Pertenezco a esa generación de princesas que ya no buscan príncipes. Que no esperan, en lo más alto de una torre, a que un apuesto caballero las salve de su cruel destino. Que si quieren la luna, se descuelgan del balcón -donde siempre se han empeñado en enclaustrarlas- y se la bajan ellas solas.
Pertenezco a esa generación de princesas que ya han dejado de serlo. Que tiraron por la ventana las coronas y los zapatos de tacón, decididas de una vez por todas a recorrer los caminos descalzas, sintiendo el mundo bajo sus pies.

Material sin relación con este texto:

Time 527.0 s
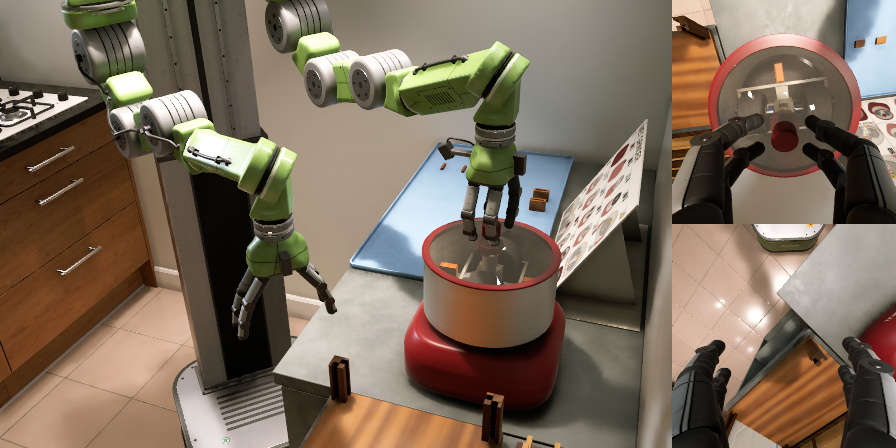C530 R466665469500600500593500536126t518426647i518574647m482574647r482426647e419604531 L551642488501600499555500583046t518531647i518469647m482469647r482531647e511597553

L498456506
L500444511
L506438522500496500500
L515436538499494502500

Pertenezco a esa generación de musas que se aburrieron de estar todo el día dentro de los cuadros, que se salieron de ellos para ser ellas las artistas, las poetas, las escultoras, las escritoras. En resumen, para crear el arte y no sólo limitarse a serlo; para ser infinitas e infinitas cosas más que meros objetos decorativos, muñequitas bonitas de porcelana eternamente disponibles a gusto del consumidor, con un envoltorio brillante y de colorines, y poco que decir después.

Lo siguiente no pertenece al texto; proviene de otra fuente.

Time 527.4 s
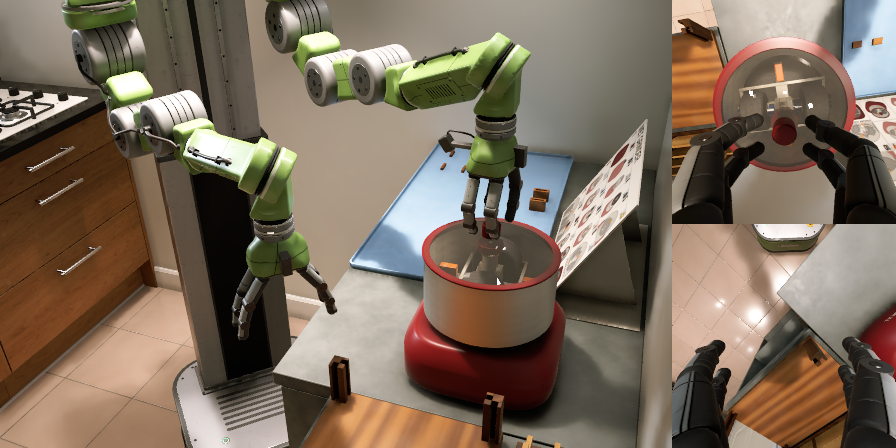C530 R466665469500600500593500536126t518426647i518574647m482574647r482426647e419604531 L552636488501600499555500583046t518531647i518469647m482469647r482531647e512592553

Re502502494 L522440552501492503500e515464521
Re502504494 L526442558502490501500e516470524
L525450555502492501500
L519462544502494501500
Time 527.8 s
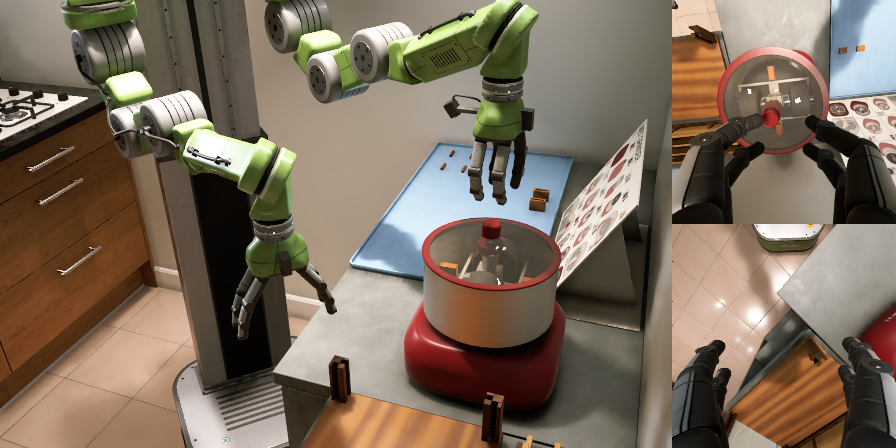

Pertenezco a esa generación de brujas que no pudieron quemar. (Les daré una mala noticia: cada día somos más.) Esas, que se hartaron de ser siempre las malas de los cuentos. Las olvidadas. Las violadas. Las asesinadas.

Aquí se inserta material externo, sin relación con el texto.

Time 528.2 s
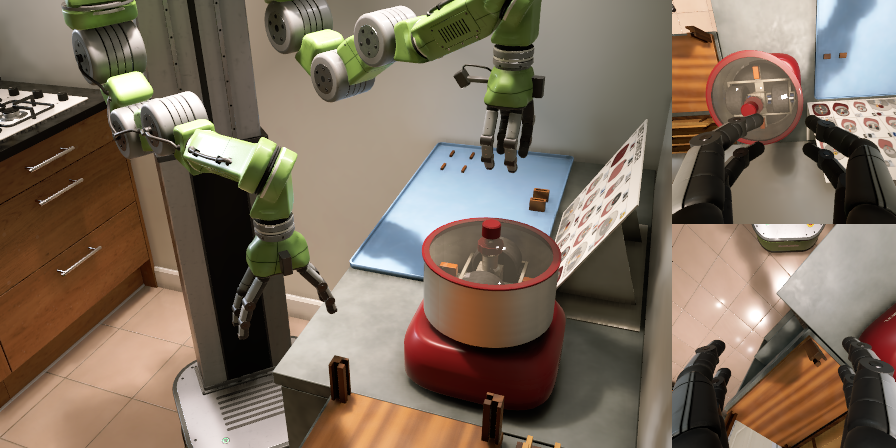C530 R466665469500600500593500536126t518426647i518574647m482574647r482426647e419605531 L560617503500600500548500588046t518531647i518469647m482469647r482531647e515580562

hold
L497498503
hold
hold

Por eso, estas brujas atraparon el fuego y aprendieron a dominarlo, se convirtieron en guerreras, en gladiadoras, en samuráis. Y ahora toman las calles antes de que las calles las tomen a ellas; gruñen y aúllan como lobas, porque, a este punto, ya no le temen a ninguna Manada.
Pertenezco a esa generación de mujeres que no quieren ser valientes (aunque la vida las haya forjado a serlo), tan sólo libres. Que gritan porque la otra opción, ser silenciadas, ya no es una opción.
Estamos cansadas de que no se nos oiga,
pero nunca más volveremos a ser mudas.